Prague aims to rein in growing Segway craze

PRAGUE (Reuters) - Prague city officials want to crack down on what they see as a dangerous proliferation of two-wheeled Segway vehicles clogging the city’s historic streets and sidewalks.

Tourists ride Segways over a pedestrian crossing in central Prague, Czech Republic, September 4, 2015. REUTERS/David W Cerny

A visit to the city’s Old Town Square highlights how Segway tours have mushroomed over the past few years as dozens of guides buzz around, weaving around tourists as they hunt for customers.

“I came here six years ago and there were no Segways,” one tour guide said while standing on his vehicle. “Now they are everywhere.”

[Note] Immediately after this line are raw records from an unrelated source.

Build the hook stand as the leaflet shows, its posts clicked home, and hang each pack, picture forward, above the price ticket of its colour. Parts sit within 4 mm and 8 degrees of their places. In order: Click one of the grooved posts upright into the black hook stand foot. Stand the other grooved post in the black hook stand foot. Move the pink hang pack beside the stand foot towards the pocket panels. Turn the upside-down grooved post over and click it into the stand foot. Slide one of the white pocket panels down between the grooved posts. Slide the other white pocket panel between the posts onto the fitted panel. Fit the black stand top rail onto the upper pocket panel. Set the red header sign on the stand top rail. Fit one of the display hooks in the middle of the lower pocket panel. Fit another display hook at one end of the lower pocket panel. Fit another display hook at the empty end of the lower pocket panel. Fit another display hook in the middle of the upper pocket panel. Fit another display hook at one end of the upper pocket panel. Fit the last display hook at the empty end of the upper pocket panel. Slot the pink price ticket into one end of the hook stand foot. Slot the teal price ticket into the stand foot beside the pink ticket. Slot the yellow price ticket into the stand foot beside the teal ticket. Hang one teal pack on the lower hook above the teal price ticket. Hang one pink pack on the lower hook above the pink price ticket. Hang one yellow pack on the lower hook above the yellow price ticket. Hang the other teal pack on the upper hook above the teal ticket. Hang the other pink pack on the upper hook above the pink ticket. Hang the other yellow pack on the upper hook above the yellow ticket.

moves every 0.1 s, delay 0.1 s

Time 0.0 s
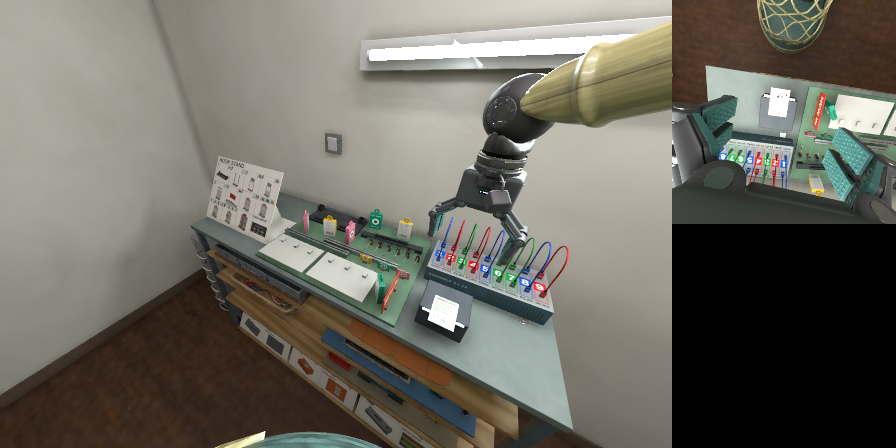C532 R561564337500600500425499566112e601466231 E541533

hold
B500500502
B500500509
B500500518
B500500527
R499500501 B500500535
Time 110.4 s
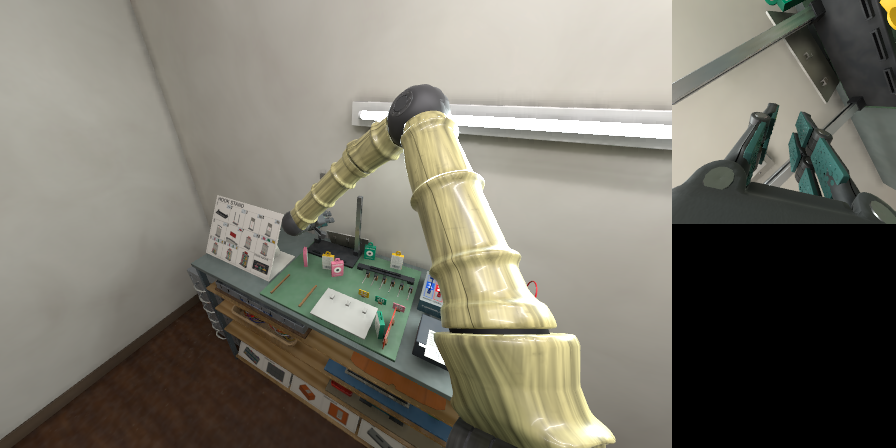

A Segway is a two-wheeled, self-balancing electric vehicle that uses gyroscopes to remain upright. Drivers stand on a small platform and control the vehicles by leaning in different directions.

The vehicles garnered global headlines when a Segway-riding cameraman sent the world’s fastest man Usain Bolt tumbling at the World Athletics Championships in Beijing in August.

Prague officials say the vehicles are no laughing matter and worry it’s only a matter of time before a serious accident occurs - spurring a push to ban the vehicles from sidewalks, pedestrian areas and popular tourist spots.

“I understand Segways are part of technical advances and laws can’t limit such developments,” city council member Jan Korseska said. “Nevertheless it seems to me we have to enact a law so Segways aren’t classified as pedestrians anymore.”

“I do not like Segways because they aren’t safe for pedestrians.”

Lack of regulation and Prague’s compact historical center make the city ideal for Segway tours as they can reach most of the popular tourist sights.

The proposed rules would cover more streets in the most heavily visited areas in the historic center. Officials are also seeking to regulate Segways like bikes to keep them off sidewalks.

While a few scattered Segway bans exist around town, city officials and residents agree further restrictions and a more cohesive approach are needed.

“It happened to me and my children, that we had to jump out of the way of Segways,” said Zuzana Zemanová, who lives in the city center.

“Segways are hefty and unpredictable and because I

have two children, I think Segways are dangerous as well because they are often driving on sidewalks.”

A 30-minute guided Segway costs around 30 euros ($33). Tour operators say they adhere to a voluntary set of safety guidelines that include mandatory helmets and guides for all excursions.